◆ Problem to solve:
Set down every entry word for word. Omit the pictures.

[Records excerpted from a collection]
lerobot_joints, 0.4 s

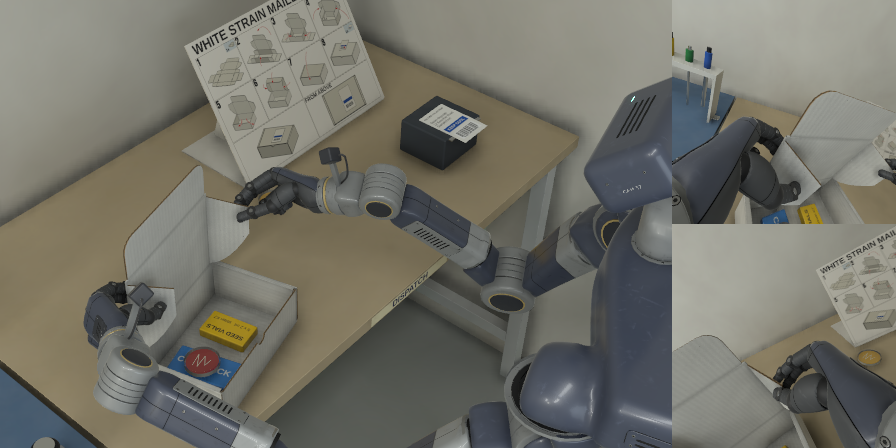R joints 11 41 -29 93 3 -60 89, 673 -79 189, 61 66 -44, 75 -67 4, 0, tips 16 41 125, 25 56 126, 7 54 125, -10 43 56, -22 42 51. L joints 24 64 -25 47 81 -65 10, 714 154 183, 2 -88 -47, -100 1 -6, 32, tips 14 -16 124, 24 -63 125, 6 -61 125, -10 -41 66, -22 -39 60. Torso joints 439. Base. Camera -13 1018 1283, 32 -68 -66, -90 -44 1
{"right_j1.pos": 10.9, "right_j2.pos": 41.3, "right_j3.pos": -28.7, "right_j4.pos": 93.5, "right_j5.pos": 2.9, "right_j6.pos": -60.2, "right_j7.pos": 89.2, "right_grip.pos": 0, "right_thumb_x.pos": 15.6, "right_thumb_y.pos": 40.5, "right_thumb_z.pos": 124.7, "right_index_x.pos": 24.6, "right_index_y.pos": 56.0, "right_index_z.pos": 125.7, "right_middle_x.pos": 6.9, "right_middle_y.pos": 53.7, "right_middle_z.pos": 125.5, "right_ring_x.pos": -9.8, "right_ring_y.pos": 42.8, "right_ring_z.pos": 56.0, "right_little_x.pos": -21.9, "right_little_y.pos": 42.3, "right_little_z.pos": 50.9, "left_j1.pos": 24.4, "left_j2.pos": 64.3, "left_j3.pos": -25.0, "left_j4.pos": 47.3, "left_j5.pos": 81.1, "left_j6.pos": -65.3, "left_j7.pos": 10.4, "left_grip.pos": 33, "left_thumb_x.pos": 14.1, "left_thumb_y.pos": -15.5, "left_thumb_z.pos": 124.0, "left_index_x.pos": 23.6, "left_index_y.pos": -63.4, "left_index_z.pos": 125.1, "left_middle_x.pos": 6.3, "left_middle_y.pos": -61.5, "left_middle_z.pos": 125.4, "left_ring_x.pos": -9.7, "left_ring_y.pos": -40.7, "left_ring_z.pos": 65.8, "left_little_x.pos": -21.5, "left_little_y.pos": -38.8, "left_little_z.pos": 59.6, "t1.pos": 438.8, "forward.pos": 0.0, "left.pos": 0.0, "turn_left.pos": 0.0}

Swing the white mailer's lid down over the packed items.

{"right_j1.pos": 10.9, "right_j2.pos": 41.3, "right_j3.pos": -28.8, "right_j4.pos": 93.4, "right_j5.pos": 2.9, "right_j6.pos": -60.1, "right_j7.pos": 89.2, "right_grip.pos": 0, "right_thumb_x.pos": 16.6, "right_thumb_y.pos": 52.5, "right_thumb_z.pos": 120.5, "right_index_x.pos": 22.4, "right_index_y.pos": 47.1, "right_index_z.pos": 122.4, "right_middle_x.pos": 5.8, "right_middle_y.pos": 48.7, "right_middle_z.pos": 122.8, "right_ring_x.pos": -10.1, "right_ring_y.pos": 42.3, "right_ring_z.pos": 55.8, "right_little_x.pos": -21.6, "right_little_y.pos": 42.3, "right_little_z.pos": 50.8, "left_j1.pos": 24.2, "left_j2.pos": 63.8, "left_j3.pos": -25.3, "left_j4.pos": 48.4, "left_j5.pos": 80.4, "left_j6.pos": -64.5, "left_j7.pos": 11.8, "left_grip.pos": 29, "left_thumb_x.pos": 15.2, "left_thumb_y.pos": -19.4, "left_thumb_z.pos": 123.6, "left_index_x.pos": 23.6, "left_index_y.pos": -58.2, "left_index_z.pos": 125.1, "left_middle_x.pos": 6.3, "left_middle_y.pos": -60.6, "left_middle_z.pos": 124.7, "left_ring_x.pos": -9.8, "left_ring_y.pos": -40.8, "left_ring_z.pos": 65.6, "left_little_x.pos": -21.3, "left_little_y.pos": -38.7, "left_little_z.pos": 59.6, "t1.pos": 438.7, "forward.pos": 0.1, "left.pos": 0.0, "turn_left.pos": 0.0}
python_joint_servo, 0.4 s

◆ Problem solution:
lerobot_joints, 0.4 s

R joints 11 41 -29 93 3 -60 89, 673 -79 189, 61 66 -44, 75 -67 4, 0, tips 16 41 125, 25 56 126, 7 54 125, -10 43 56, -22 42 51. L joints 24 64 -25 47 81 -65 10, 714 154 183, 2 -88 -47, -100 1 -6, 32, tips 14 -16 124, 24 -63 125, 6 -61 125, -10 -41 66, -22 -39 60. Torso joints 439. Base. Camera -13 1018 1283, 32 -68 -66, -90 -44 1
{"right_j1.pos": 10.9, "right_j2.pos": 41.3, "right_j3.pos": -28.7, "right_j4.pos": 93.5, "right_j5.pos": 2.9, "right_j6.pos": -60.2, "right_j7.pos": 89.2, "right_grip.pos": 0, "right_thumb_x.pos": 15.6, "right_thumb_y.pos": 40.5, "right_thumb_z.pos": 124.7, "right_index_x.pos": 24.6, "right_index_y.pos": 56.0, "right_index_z.pos": 125.7, "right_middle_x.pos": 6.9, "right_middle_y.pos": 53.7, "right_middle_z.pos": 125.5, "right_ring_x.pos": -9.8, "right_ring_y.pos": 42.8, "right_ring_z.pos": 56.0, "right_little_x.pos": -21.9, "right_little_y.pos": 42.3, "right_little_z.pos": 50.9, "left_j1.pos": 24.4, "left_j2.pos": 64.3, "left_j3.pos": -25.0, "left_j4.pos": 47.3, "left_j5.pos": 81.1, "left_j6.pos": -65.3, "left_j7.pos": 10.4, "left_grip.pos": 33, "left_thumb_x.pos": 14.1, "left_thumb_y.pos": -15.5, "left_thumb_z.pos": 124.0, "left_index_x.pos": 23.6, "left_index_y.pos": -63.4, "left_index_z.pos": 125.1, "left_middle_x.pos": 6.3, "left_middle_y.pos": -61.5, "left_middle_z.pos": 125.4, "left_ring_x.pos": -9.7, "left_ring_y.pos": -40.7, "left_ring_z.pos": 65.8, "left_little_x.pos": -21.5, "left_little_y.pos": -38.8, "left_little_z.pos": 59.6, "t1.pos": 438.8, "forward.pos": 0.0, "left.pos": 0.0, "turn_left.pos": 0.0}

Swing the white mailer's lid down over the packed items.

{"right_j1.pos": 10.9, "right_j2.pos": 41.3, "right_j3.pos": -28.8, "right_j4.pos": 93.4, "right_j5.pos": 2.9, "right_j6.pos": -60.1, "right_j7.pos": 89.2, "right_grip.pos": 0, "right_thumb_x.pos": 16.6, "right_thumb_y.pos": 52.5, "right_thumb_z.pos": 120.5, "right_index_x.pos": 22.4, "right_index_y.pos": 47.1, "right_index_z.pos": 122.4, "right_middle_x.pos": 5.8, "right_middle_y.pos": 48.7, "right_middle_z.pos": 122.8, "right_ring_x.pos": -10.1, "right_ring_y.pos": 42.3, "right_ring_z.pos": 55.8, "right_little_x.pos": -21.6, "right_little_y.pos": 42.3, "right_little_z.pos": 50.8, "left_j1.pos": 24.2, "left_j2.pos": 63.8, "left_j3.pos": -25.3, "left_j4.pos": 48.4, "left_j5.pos": 80.4, "left_j6.pos": -64.5, "left_j7.pos": 11.8, "left_grip.pos": 29, "left_thumb_x.pos": 15.2, "left_thumb_y.pos": -19.4, "left_thumb_z.pos": 123.6, "left_index_x.pos": 23.6, "left_index_y.pos": -58.2, "left_index_z.pos": 125.1, "left_middle_x.pos": 6.3, "left_middle_y.pos": -60.6, "left_middle_z.pos": 124.7, "left_ring_x.pos": -9.8, "left_ring_y.pos": -40.8, "left_ring_z.pos": 65.6, "left_little_x.pos": -21.3, "left_little_y.pos": -38.7, "left_little_z.pos": 59.6, "t1.pos": 438.7, "forward.pos": 0.1, "left.pos": 0.0, "turn_left.pos": 0.0}
python_joint_servo, 0.4 s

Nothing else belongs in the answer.